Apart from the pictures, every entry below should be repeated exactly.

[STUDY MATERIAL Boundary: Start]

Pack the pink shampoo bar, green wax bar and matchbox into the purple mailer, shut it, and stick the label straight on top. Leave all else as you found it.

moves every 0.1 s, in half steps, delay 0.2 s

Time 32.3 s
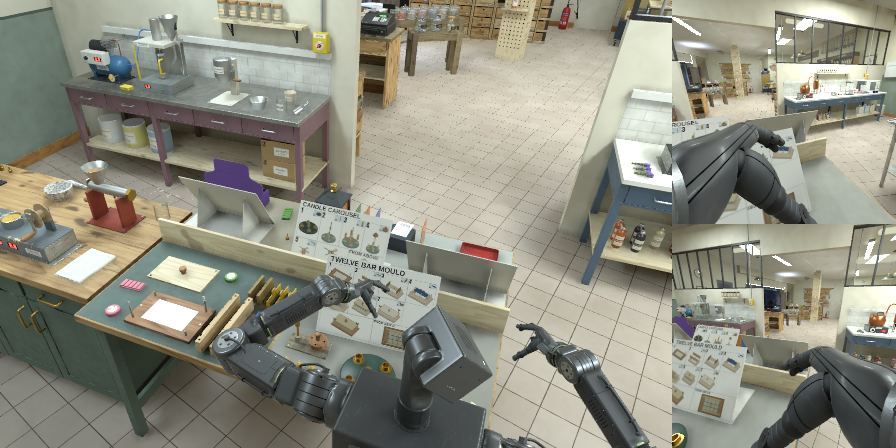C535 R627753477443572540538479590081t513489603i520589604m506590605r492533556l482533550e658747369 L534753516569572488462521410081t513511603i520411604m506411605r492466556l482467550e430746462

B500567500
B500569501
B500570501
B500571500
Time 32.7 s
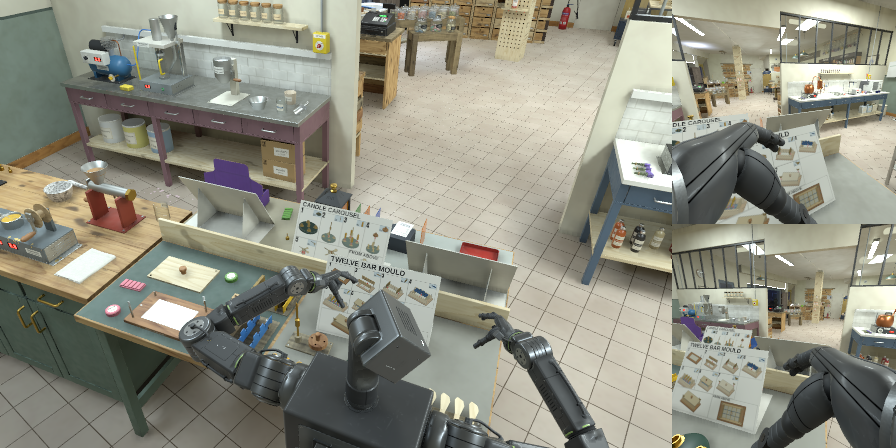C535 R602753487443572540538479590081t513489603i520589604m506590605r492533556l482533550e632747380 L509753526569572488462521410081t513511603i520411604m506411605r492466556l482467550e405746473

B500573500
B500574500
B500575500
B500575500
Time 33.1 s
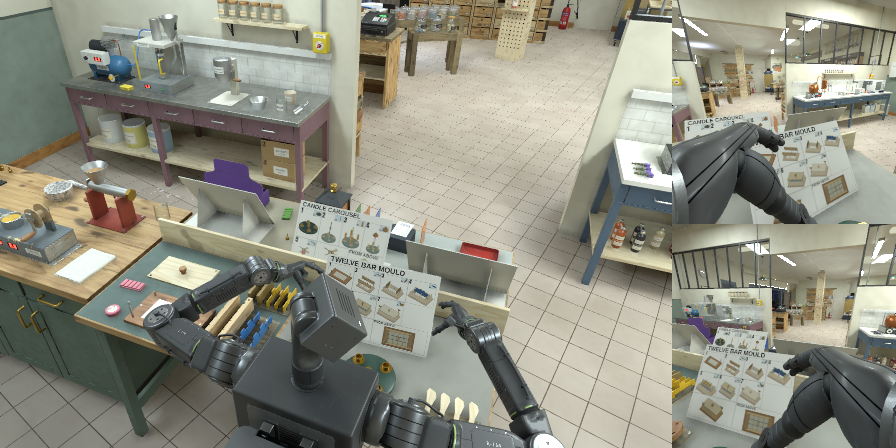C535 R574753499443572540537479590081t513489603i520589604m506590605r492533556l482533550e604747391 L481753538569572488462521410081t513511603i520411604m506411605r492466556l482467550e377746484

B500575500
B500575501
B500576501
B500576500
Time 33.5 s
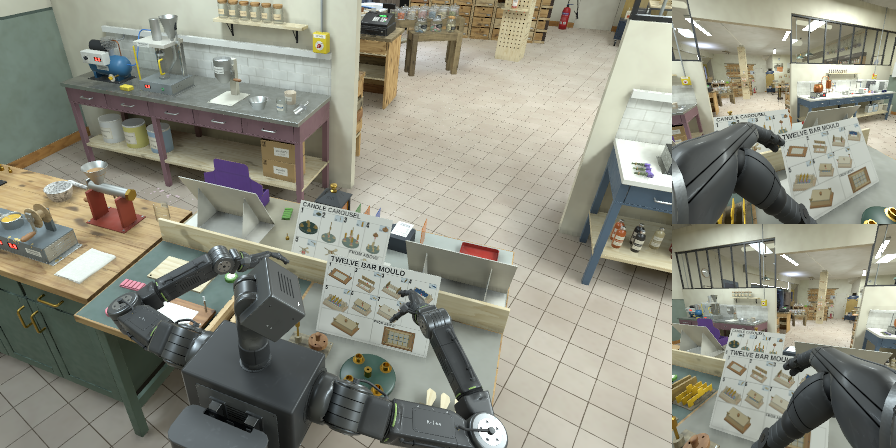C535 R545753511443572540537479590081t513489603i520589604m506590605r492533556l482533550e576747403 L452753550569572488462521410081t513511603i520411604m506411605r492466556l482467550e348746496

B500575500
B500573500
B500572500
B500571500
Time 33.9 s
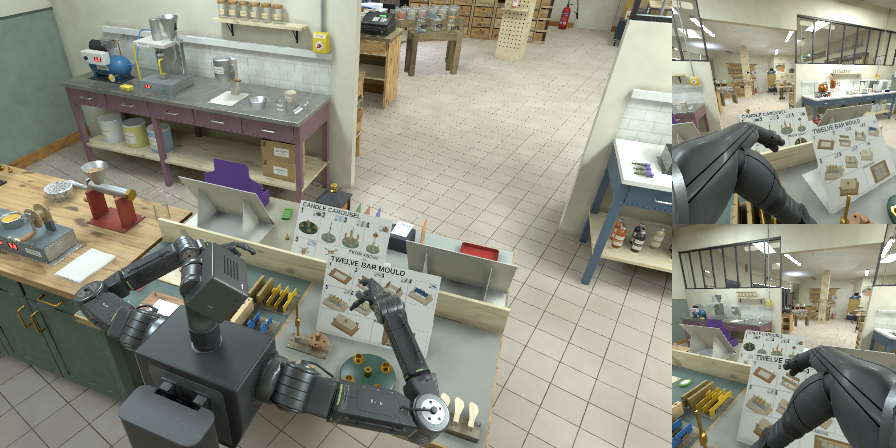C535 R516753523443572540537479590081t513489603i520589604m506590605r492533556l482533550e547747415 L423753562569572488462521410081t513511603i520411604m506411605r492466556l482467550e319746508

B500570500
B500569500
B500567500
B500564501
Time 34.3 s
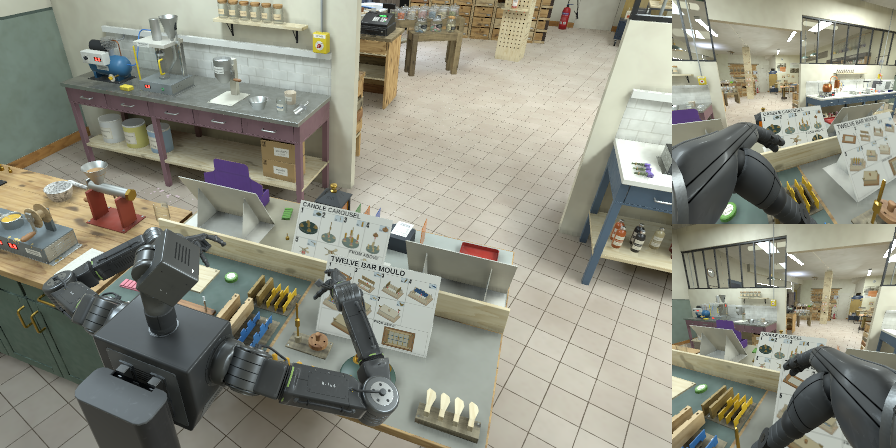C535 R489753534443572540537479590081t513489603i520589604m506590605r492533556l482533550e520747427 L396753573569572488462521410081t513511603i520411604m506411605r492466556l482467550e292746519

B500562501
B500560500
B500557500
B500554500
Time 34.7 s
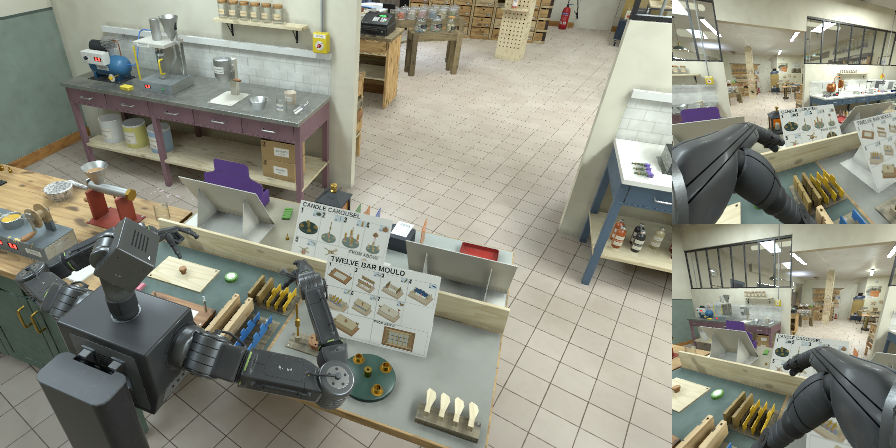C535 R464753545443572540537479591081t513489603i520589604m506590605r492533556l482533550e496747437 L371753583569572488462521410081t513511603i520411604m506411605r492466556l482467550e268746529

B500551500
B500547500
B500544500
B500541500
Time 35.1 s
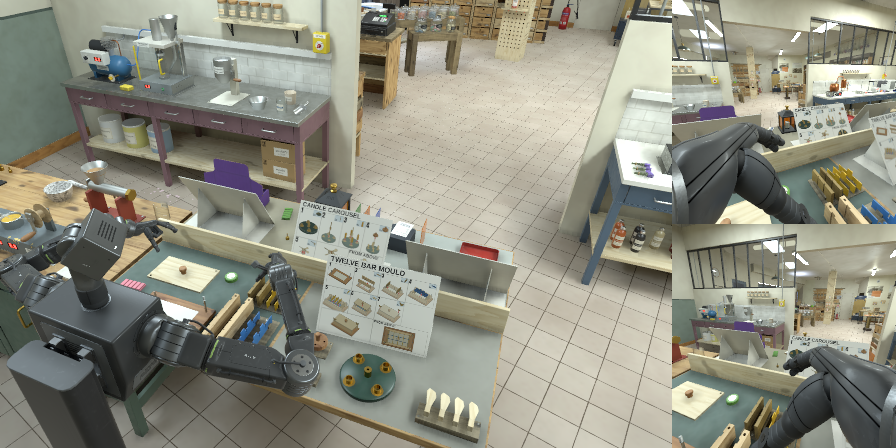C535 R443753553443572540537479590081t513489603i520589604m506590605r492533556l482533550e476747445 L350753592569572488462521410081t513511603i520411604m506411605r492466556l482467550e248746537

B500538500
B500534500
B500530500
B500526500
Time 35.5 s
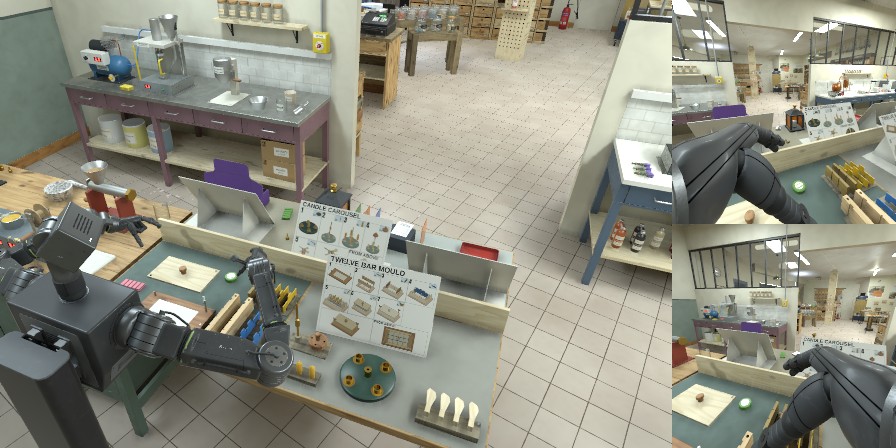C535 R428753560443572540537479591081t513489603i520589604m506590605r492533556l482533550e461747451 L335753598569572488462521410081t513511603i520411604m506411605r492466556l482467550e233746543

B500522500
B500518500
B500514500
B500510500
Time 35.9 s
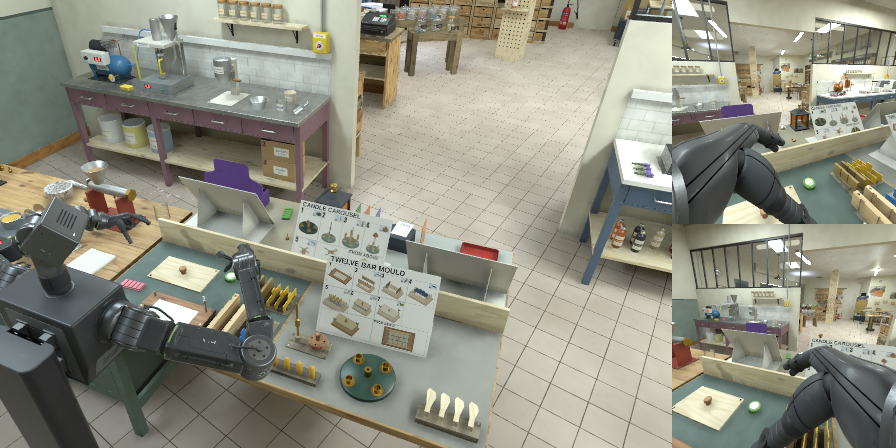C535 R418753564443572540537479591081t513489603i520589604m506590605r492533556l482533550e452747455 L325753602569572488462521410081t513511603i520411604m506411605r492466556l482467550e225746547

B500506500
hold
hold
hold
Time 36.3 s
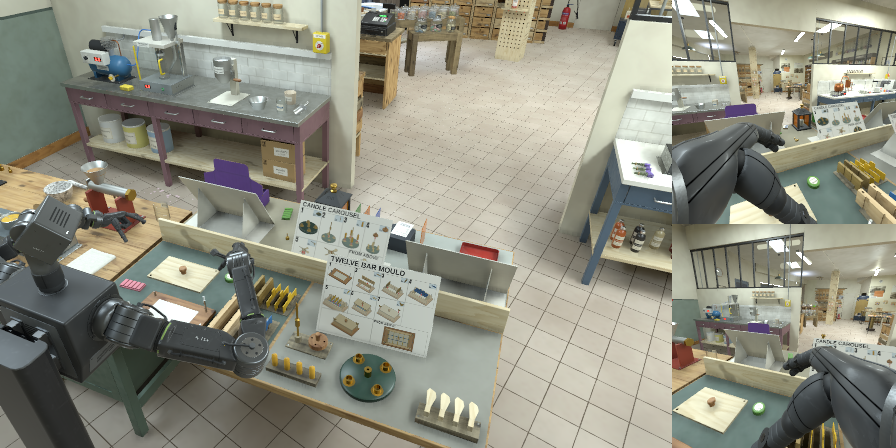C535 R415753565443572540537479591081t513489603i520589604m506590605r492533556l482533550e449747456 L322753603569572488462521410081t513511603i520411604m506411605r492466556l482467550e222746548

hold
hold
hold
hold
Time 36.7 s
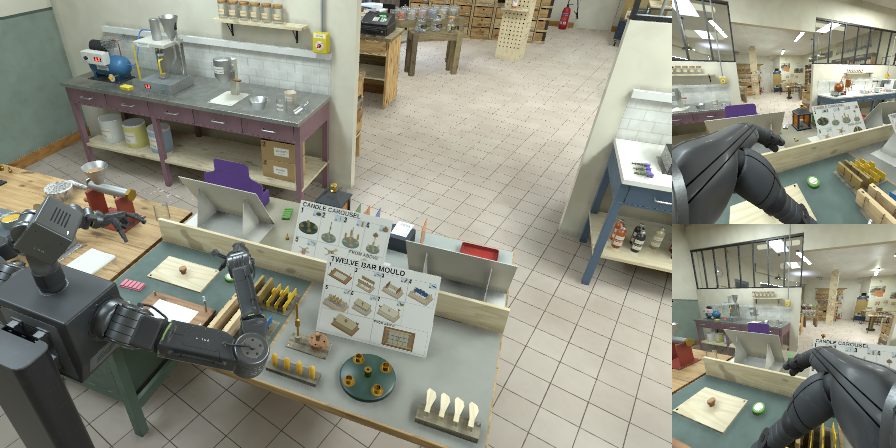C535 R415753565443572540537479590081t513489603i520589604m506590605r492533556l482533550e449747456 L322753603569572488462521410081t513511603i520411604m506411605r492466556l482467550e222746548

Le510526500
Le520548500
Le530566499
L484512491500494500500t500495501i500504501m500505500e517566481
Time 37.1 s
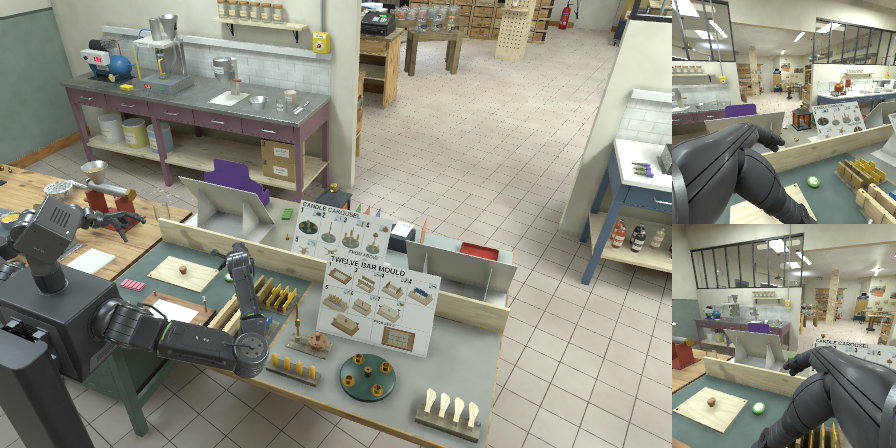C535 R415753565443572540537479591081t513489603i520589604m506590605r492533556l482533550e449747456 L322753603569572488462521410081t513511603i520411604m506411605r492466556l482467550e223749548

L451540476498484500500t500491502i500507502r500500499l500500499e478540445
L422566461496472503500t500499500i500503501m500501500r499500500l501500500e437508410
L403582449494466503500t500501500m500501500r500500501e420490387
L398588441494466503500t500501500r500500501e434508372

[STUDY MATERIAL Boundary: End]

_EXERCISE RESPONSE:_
Pack the pink shampoo bar, green wax bar and matchbox into the purple mailer, shut it, and stick the label straight on top. Leave all else as you found it.

moves every 0.1 s, in half steps, delay 0.2 s

Time 32.3 s
C535 R627753477443572540538479590081t513489603i520589604m506590605r492533556l482533550e658747369 L534753516569572488462521410081t513511603i520411604m506411605r492466556l482467550e430746462

B500567500
B500569501
B500570501
B500571500
Time 32.7 s
C535 R602753487443572540538479590081t513489603i520589604m506590605r492533556l482533550e632747380 L509753526569572488462521410081t513511603i520411604m506411605r492466556l482467550e405746473

B500573500
B500574500
B500575500
B500575500
Time 33.1 s
C535 R574753499443572540537479590081t513489603i520589604m506590605r492533556l482533550e604747391 L481753538569572488462521410081t513511603i520411604m506411605r492466556l482467550e377746484

B500575500
B500575501
B500576501
B500576500
Time 33.5 s
C535 R545753511443572540537479590081t513489603i520589604m506590605r492533556l482533550e576747403 L452753550569572488462521410081t513511603i520411604m506411605r492466556l482467550e348746496

B500575500
B500573500
B500572500
B500571500
Time 33.9 s
C535 R516753523443572540537479590081t513489603i520589604m506590605r492533556l482533550e547747415 L423753562569572488462521410081t513511603i520411604m506411605r492466556l482467550e319746508

B500570500
B500569500
B500567500
B500564501
Time 34.3 s
C535 R489753534443572540537479590081t513489603i520589604m506590605r492533556l482533550e520747427 L396753573569572488462521410081t513511603i520411604m506411605r492466556l482467550e292746519

B500562501
B500560500
B500557500
B500554500
Time 34.7 s
C535 R464753545443572540537479591081t513489603i520589604m506590605r492533556l482533550e496747437 L371753583569572488462521410081t513511603i520411604m506411605r492466556l482467550e268746529

B500551500
B500547500
B500544500
B500541500
Time 35.1 s
C535 R443753553443572540537479590081t513489603i520589604m506590605r492533556l482533550e476747445 L350753592569572488462521410081t513511603i520411604m506411605r492466556l482467550e248746537

B500538500
B500534500
B500530500
B500526500
Time 35.5 s
C535 R428753560443572540537479591081t513489603i520589604m506590605r492533556l482533550e461747451 L335753598569572488462521410081t513511603i520411604m506411605r492466556l482467550e233746543

B500522500
B500518500
B500514500
B500510500
Time 35.9 s
C535 R418753564443572540537479591081t513489603i520589604m506590605r492533556l482533550e452747455 L325753602569572488462521410081t513511603i520411604m506411605r492466556l482467550e225746547

B500506500
hold
hold
hold
Time 36.3 s
C535 R415753565443572540537479591081t513489603i520589604m506590605r492533556l482533550e449747456 L322753603569572488462521410081t513511603i520411604m506411605r492466556l482467550e222746548

hold
hold
hold
hold
Time 36.7 s
C535 R415753565443572540537479590081t513489603i520589604m506590605r492533556l482533550e449747456 L322753603569572488462521410081t513511603i520411604m506411605r492466556l482467550e222746548

Le510526500
Le520548500
Le530566499
L484512491500494500500t500495501i500504501m500505500e517566481
Time 37.1 s
C535 R415753565443572540537479591081t513489603i520589604m506590605r492533556l482533550e449747456 L322753603569572488462521410081t513511603i520411604m506411605r492466556l482467550e223749548

L451540476498484500500t500491502i500507502r500500499l500500499e478540445
L422566461496472503500t500499500i500503501m500501500r499500500l501500500e437508410
L403582449494466503500t500501500m500501500r500500501e420490387
L398588441494466503500t500501500r500500501e434508372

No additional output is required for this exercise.